To me that is a simple way of putting it but its a useful way in understanding it. I use the word mask because that is what dither does. The artifacts are there but cannot be heard due to the masking effect of the noise that is added. 




In audio, the word masking is a technical term that has a specific meaning. It is not useful in understanding dither simply because dither does not rely on masking to work. I suspect it's "useful" to you only because you don't actually understand what's going on. Using incorrect, but perhaps easy to understand, explanations do not aid actual understanding and instead only add confusion. 
 
And the artifacts can be heard after dither, but they have been transformed from artifacts that are correlated with the signal (bad sounding distortion or modulated noise) to a less ugly and less obtrusive steady noise.
2016/04/21 19:06:28
Sycraft
John
To me that is a simple way of putting it but its a useful way in understanding it. I use the word mask because that is what dither does. The artifacts are there but cannot be heard due to the masking effect of the noise that is added. 



Actually, the cool part of dither is that's not the case. Dithering doesn't cover up quantization noise, it replaces it with a different noise of our choosing instead. It's pretty cool. Monty Montgomery has a reasonably complete explanation that isn't too technical in this video (the whole video is a great primer on digital audio).
2016/04/21 19:25:42
John
We'll just have to agree to disagree on this.
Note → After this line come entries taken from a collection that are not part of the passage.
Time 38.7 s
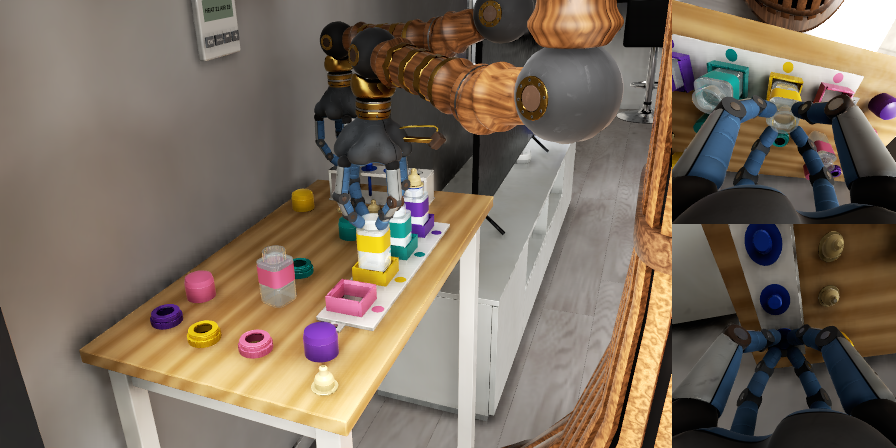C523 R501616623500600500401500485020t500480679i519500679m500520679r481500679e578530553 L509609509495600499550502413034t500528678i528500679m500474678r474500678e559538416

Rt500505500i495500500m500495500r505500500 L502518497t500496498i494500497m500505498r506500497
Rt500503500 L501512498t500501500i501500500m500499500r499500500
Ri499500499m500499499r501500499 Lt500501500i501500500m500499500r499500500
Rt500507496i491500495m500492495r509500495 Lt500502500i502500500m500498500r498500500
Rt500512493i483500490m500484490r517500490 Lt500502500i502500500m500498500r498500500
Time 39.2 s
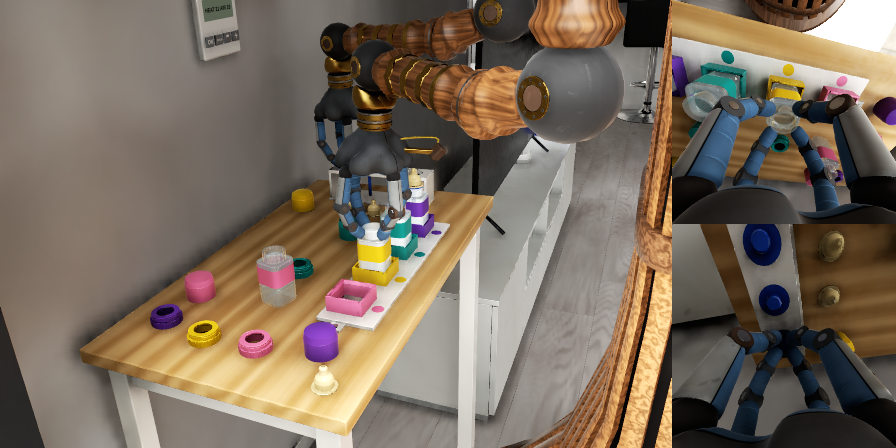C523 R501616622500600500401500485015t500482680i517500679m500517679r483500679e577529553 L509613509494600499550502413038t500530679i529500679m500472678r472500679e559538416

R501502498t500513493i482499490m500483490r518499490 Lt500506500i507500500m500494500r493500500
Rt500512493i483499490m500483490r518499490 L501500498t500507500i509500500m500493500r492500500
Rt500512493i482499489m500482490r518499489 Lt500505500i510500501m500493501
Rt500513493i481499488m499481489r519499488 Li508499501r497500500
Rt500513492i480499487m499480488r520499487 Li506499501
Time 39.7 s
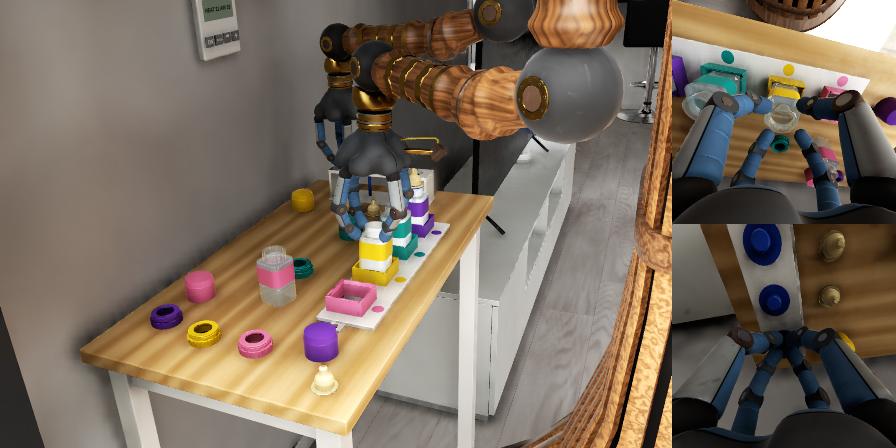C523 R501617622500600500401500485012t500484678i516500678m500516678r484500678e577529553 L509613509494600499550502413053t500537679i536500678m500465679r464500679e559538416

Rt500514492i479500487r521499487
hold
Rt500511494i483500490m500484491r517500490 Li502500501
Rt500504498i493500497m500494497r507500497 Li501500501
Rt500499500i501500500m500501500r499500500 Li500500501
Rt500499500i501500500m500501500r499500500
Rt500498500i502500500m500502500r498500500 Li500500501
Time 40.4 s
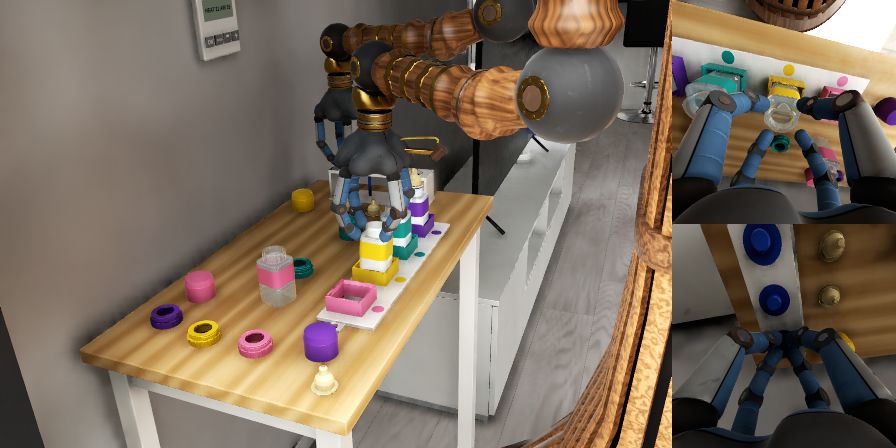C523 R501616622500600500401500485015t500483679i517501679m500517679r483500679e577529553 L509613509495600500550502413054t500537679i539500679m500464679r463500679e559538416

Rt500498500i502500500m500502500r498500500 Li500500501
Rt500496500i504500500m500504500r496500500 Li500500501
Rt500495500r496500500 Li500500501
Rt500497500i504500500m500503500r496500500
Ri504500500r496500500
I see nothing wrong with the way I described dithering. 
 
Masking may be a tech term. I was using it as a word with its normal meaning. 
2016/04/21 19:46:53
drewfx1
John
We'll just have to agree to disagree on this. I see nothing wrong with the way I described dithering. 
 
Masking may be a tech term. I was using it as a word with its normal meaning. 




There's no agreeing to disagree. It's not a matter of opinion. This one is cut and dry and you're simply wrong.  
 
We can go through how dither works and masking in excruciating detail. Dither doesn't mask the errors - it transforms them into something else.
2016/04/21 19:53:42
SuperG
Six of one, half dozen of the other....
 
Personally, I lean toward replacing as the proper concept as it's done all in the digital domain - quantization noise isn't something that is treated or filtered separately. Once dither is blindly added, the quantization noise is gone - it can't be recovered. (Which isn't to say that new quantization effects can't be created by further downsampling.)
2016/04/21 19:54:53
drewfx1
And if you don't wish to believe me:
 

2016/04/21 20:01:56
John
drewfx1
John
We'll just have to agree to disagree on this. I see nothing wrong with the way I described dithering. 
 
Masking may be a tech term. I was using it as a word with its normal meaning. 




There's no agreeing to disagree. It's not a matter of opinion. This one is cut and dry and you're simply wrong.  
 
We can go through how dither works and masking in excruciating detail. Dither doesn't mask the errors - it transforms them into something else.


Sorry thats a distinction without a difference. BTW we should keep our focus on the thread and its context. My post was meant to simplify the concepts in such a way that the OP would have a better idea of what is really happening. You may think masking is a poor way to define dither. I think its a good way to understanding the idea behind dither. 
2016/04/21 20:21:38
SuperG
The issue lies in the definition of mask (meaning to conceal), vs replace, which is to substitute. 
 
The first one purports the object being concealed still exists but is hidden, where the second suggests the item is substituted, and therefore no longer exists. 
 
 
update:
 
Wikipedia:  The premise is that quantization and re-quantization of digital data yields error. If that error is repeating and correlated to the signal, the error that results is repeating, cyclical, and mathematically determinable.
 
I think the above statement indicates that the quantization noise should still be detectable to be considered to exist, and therefore merely masked.